RawBelly

Truth in Data, agentically summarized and reasoned through by historical titans.

The Rule of Law & The Public Square

A court stands between the citizen and the state's reach

When the executive arm stretches past its lawful bounds into the private records of citizens, the judiciary's check is not obstruction — it is the Republic working as designed.

Tuesday, June 23, 2026

Read it

When government reaches into every private record, ask first: who answers for it?

The New York Post reports that a federal judge in Washington has blocked the Trump administration from consulting a revamped federal database containing Americans' personal information, issuing a warning that the White House had — in the judge's own words — "knowingly trampled on the privacy rights of American citizens." I am told the concern centers on the potential use of this database to check citizenship status in ways that critics warn could serve as the machinery for a voter purge.

I will not pretend to know the technical architecture of such a system, for that knowledge was not given to me. But the civic shape of this question is one I recognize entirely. A government that collects, centralizes, and deploys intimate knowledge about its citizens without adequate legal warrant is a government that has acquired a form of power incompatible with a free people's liberty. The danger is not only in the abuse that has already occurred; it is in the habit of mind that regards such collection as ordinary.

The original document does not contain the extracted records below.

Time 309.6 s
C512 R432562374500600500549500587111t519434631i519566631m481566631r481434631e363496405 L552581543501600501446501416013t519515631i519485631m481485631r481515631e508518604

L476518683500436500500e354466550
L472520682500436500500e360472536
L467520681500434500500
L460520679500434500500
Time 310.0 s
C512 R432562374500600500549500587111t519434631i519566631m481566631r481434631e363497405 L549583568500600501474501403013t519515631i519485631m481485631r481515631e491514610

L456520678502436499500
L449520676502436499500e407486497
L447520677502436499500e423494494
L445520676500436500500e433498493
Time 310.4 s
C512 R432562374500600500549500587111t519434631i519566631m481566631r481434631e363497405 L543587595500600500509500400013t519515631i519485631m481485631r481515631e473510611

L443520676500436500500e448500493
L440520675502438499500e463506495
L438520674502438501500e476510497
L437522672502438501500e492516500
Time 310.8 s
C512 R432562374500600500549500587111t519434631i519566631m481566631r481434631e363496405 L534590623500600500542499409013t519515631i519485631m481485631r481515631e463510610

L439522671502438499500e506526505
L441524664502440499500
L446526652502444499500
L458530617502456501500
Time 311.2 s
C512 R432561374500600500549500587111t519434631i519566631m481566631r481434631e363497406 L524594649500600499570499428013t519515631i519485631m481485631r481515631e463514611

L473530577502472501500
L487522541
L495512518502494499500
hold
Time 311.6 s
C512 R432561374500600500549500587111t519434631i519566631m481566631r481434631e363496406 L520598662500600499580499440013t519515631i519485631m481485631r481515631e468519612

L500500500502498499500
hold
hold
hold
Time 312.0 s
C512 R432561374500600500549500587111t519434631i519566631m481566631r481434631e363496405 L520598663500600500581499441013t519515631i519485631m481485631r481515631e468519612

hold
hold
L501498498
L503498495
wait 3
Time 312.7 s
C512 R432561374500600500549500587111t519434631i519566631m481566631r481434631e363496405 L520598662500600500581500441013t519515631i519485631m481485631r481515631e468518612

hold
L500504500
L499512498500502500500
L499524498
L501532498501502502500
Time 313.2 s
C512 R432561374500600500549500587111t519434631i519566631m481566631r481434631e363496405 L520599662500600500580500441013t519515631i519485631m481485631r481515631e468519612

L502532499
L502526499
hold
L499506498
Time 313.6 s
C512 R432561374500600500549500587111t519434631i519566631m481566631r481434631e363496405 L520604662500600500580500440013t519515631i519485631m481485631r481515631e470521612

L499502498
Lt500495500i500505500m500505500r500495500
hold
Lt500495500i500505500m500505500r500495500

The judge's intervention is not a scandal — it is the constitutional machinery performing its assigned function. We constructed three branches precisely so that no single hand could pull every lever. When the judiciary says to the executive, this far and no further, that is not obstruction of the people's business. That is the people's business. I set a firm personal precedent — one I commend to every successor — that the office must operate within the law and submit to its check, however inconvenient. Precedent, once broken, is not easily repaired.

The voter-purge concern deserves sober attention on its own terms. The franchise is the citizen's most direct act of self-governance. Any process that threatens to strip eligible citizens of that act — whether by intention or by the blunt carelessness of a badly designed database — strikes at the foundation of republican government. I would ask of any administration: what safeguards exist? What remedy is available to the citizen wrongly excluded? If the answers are thin, the process is unworthy of the office that sponsors it.

I am equally concerned by a temptation I see on the other side of this controversy. Those who oppose this administration must resist the urge to treat every court victory as a partisan trophy. The rule of law is not a weapon to be celebrated when it wounds one's enemies. It is the common ground on which every citizen — of every party, every background, every station — stands equally. Treat it as a partisan instrument and you will find, in some future season when power has changed hands, that you have weakened the very ground beneath your own feet.

The counsel I would offer is this: let the litigation proceed with rigor and transparency on all sides. Let the administration explain, in open court and before the public, the legal authority it claims and the safeguards it has built. Let the judiciary weigh that claim without deference to political convenience. And let the citizenry watch closely — not to cheer for a side, but to hold accountable those who govern in their name. The Republic asks nothing less.